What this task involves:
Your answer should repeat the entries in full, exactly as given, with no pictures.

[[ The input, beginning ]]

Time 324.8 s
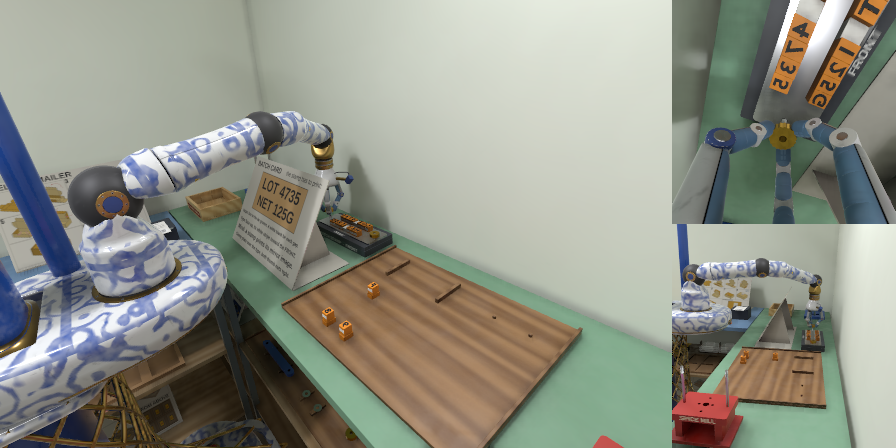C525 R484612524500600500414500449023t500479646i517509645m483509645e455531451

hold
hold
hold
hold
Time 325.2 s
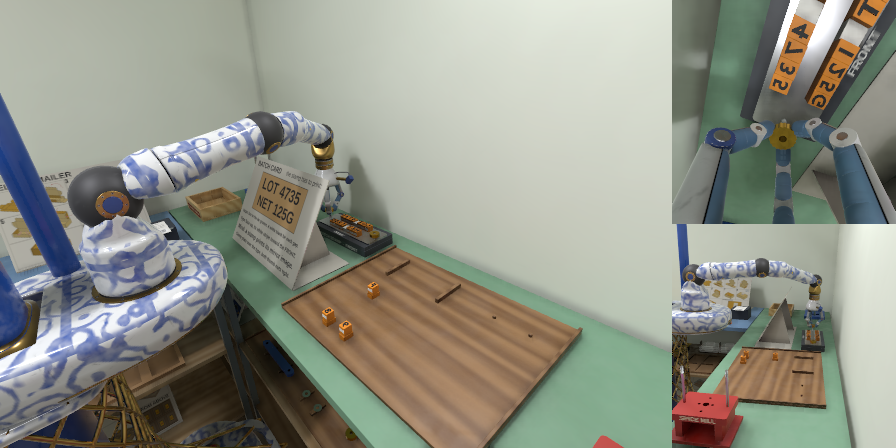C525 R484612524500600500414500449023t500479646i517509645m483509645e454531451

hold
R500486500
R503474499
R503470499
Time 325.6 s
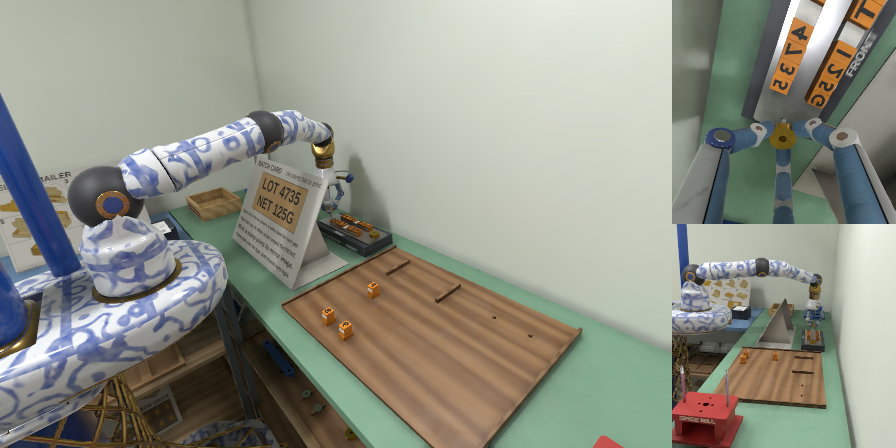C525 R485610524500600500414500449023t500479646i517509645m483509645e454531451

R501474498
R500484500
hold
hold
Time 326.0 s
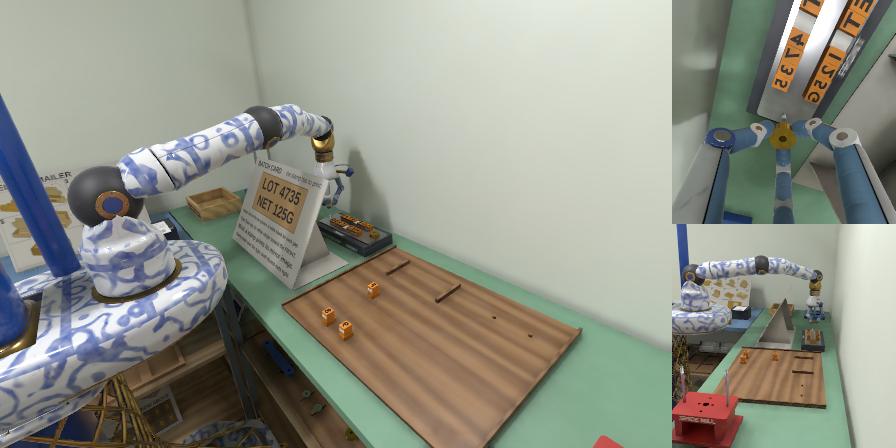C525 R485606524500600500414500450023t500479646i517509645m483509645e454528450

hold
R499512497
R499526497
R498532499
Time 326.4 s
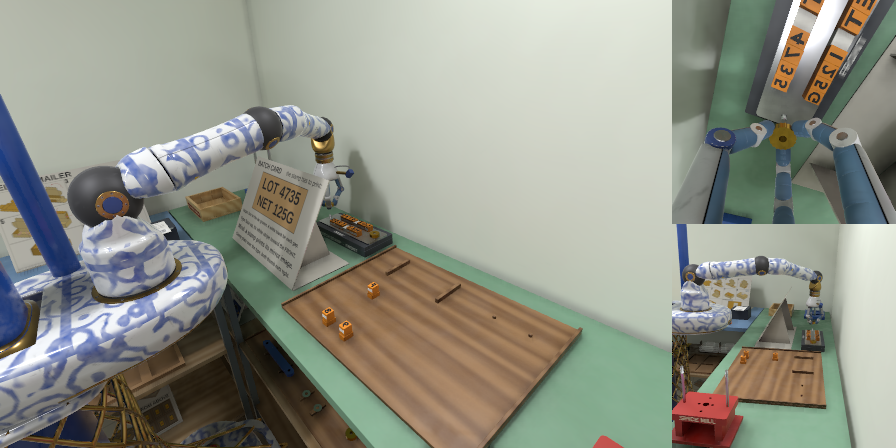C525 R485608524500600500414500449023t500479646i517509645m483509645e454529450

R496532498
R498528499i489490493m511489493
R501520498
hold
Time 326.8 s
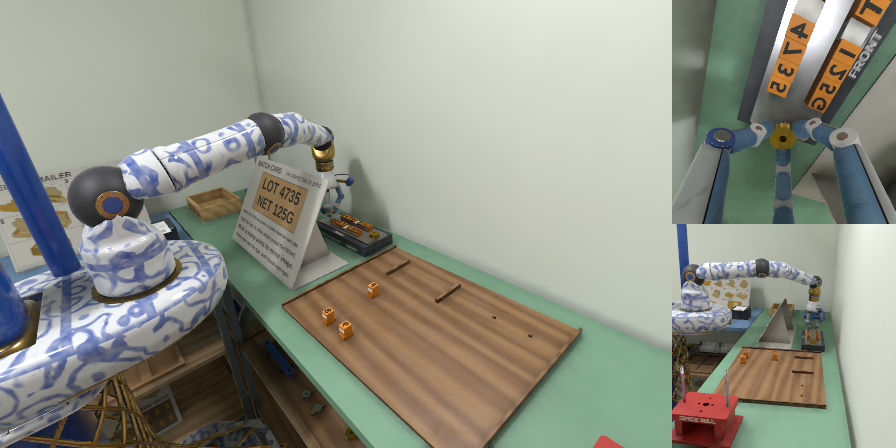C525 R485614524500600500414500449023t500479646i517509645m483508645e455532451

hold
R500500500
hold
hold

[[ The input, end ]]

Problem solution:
Time 324.8 s
C525 R484612524500600500414500449023t500479646i517509645m483509645e455531451

hold
hold
hold
hold
Time 325.2 s
C525 R484612524500600500414500449023t500479646i517509645m483509645e454531451

hold
R500486500
R503474499
R503470499
Time 325.6 s
C525 R485610524500600500414500449023t500479646i517509645m483509645e454531451

R501474498
R500484500
hold
hold
Time 326.0 s
C525 R485606524500600500414500450023t500479646i517509645m483509645e454528450

hold
R499512497
R499526497
R498532499
Time 326.4 s
C525 R485608524500600500414500449023t500479646i517509645m483509645e454529450

R496532498
R498528499i489490493m511489493
R501520498
hold
Time 326.8 s
C525 R485614524500600500414500449023t500479646i517509645m483508645e455532451

hold
R500500500
hold
hold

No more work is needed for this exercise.